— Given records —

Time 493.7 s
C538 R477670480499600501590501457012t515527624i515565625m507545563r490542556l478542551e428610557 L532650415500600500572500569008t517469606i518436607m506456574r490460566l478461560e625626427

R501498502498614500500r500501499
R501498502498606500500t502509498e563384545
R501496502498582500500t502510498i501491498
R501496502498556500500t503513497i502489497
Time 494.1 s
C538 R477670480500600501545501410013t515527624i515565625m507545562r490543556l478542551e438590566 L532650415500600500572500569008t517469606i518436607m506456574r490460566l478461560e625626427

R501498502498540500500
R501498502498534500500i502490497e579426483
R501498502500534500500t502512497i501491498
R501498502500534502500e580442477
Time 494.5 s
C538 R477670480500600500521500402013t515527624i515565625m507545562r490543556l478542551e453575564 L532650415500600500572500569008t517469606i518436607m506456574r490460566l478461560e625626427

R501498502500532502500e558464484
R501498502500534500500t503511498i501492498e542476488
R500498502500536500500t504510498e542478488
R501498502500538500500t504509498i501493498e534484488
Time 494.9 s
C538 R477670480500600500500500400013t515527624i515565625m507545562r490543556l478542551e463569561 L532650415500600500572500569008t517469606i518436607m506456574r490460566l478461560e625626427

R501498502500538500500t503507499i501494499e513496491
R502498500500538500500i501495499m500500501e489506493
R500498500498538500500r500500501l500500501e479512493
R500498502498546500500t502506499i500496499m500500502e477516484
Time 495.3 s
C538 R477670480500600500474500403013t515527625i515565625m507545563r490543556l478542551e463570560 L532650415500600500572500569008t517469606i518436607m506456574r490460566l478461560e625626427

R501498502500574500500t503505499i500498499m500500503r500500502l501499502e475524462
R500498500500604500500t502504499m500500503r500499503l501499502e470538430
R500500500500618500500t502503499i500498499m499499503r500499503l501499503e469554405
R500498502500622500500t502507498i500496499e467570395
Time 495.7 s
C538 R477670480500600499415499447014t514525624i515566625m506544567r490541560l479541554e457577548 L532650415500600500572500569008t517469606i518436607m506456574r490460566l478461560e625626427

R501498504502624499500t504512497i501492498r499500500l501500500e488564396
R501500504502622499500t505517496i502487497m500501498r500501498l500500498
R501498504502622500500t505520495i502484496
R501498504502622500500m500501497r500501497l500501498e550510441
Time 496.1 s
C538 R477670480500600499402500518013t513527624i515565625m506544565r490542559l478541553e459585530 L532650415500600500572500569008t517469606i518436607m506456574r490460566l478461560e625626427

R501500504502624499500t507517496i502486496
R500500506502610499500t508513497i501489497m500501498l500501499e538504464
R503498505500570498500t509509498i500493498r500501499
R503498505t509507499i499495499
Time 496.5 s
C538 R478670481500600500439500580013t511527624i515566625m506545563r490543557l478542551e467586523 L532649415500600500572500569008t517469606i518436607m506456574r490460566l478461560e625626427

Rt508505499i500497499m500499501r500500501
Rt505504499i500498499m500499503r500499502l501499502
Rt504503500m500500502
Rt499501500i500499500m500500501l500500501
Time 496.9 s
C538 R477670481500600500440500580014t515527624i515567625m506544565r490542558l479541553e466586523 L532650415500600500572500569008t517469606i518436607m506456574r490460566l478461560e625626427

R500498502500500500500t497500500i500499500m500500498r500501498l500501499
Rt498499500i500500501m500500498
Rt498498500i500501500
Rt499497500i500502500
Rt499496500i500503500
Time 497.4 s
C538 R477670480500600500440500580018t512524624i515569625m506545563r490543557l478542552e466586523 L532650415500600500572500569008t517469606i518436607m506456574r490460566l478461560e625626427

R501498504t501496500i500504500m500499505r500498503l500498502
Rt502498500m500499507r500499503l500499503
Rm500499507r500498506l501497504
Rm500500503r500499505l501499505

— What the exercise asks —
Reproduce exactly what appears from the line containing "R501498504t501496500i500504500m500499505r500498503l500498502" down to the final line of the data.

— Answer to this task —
R501498504t501496500i500504500m500499505r500498503l500498502
Rt502498500m500499507r500499503l500499503
Rm500499507r500498506l501497504
Rm500500503r500499505l501499505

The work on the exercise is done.